那皮袍还敞着,那瘦瘦的胸膛还露着。他的手垂在两边,那手指头紧张地蜷着,蜷成两个拳头。
“来。”母亲说,那声音轻轻的。
扎西爬上床。
爬得笨笨的,像一只刚学爬的小狗。那手撑在狼皮上,那膝盖跪在毡子上,一点一点地,爬到母亲身边。

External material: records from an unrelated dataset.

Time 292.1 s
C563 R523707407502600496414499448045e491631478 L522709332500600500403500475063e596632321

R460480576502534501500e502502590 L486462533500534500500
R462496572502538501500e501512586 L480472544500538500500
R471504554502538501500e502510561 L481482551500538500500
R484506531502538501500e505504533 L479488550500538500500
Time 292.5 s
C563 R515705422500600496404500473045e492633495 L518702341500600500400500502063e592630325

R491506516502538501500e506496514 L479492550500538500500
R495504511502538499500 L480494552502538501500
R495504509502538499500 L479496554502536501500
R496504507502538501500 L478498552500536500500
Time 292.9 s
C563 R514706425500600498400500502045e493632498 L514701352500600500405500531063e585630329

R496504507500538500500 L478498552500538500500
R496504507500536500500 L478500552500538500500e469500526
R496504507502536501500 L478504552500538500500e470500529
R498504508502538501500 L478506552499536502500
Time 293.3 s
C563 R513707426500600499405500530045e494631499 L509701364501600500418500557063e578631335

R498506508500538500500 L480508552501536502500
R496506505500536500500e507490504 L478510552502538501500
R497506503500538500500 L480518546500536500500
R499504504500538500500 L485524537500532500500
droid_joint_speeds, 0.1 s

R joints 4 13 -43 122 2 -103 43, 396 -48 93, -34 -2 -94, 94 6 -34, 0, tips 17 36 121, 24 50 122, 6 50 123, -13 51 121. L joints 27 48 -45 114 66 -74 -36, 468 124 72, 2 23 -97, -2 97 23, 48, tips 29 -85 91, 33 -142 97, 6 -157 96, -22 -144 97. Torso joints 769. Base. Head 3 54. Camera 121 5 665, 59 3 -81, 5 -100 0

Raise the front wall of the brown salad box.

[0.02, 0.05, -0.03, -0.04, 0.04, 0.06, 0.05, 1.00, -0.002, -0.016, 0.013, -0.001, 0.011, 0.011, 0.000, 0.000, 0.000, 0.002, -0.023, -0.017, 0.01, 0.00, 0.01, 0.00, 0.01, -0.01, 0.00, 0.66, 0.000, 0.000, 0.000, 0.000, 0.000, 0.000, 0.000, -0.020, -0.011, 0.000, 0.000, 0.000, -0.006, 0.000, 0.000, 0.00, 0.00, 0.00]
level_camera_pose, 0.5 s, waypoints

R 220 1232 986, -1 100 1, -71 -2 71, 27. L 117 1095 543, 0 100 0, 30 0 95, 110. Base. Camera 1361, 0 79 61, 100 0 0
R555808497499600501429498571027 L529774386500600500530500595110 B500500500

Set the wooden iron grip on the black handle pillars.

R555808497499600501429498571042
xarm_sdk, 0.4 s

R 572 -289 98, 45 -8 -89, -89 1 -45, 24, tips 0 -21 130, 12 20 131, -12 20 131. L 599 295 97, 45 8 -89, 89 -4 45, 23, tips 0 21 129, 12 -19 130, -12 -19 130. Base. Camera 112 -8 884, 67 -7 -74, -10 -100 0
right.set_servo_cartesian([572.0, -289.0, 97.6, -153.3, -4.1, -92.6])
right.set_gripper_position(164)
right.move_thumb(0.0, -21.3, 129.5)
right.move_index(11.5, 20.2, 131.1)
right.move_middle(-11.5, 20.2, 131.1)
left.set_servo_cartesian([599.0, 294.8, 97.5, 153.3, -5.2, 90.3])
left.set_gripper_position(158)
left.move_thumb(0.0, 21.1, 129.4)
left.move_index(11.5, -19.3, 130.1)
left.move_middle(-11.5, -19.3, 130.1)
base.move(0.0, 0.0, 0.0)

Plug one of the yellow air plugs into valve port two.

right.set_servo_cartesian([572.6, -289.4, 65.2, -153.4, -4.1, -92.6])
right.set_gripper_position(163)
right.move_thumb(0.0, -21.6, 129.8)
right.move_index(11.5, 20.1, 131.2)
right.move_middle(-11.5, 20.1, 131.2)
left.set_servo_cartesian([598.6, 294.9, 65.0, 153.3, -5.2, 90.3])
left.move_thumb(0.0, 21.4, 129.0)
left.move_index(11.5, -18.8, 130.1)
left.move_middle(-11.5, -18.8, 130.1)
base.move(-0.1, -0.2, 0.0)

他趴在那儿,望着她,那眼睛近近的,亮亮的,像两颗星星。
“神女,”他说,“我该干什么?”
母亲伸出手,摸着他的脸。
“先躺下。”
扎西躺下,躺在她旁边。那身子直直的,硬硬的,像一根木头。
母亲侧过身,面对着他。
两个人面对面躺着,近得都能感觉到对方的呼吸。
扎西的呼吸,急急的,热热的,喷在她脸上。
母亲的手,摸着他的脸,摸着他的眉,摸着他的眼睛,摸着他的鼻子,摸着他的嘴。
那嘴干干的,裂着口子,那嘴唇上有血痂,是昨晚咬破的。
她低下头,亲了亲那嘴。
扎西的身子,猛地抖了一下。
他睁大眼睛,望着她,那眼睛里全是惊。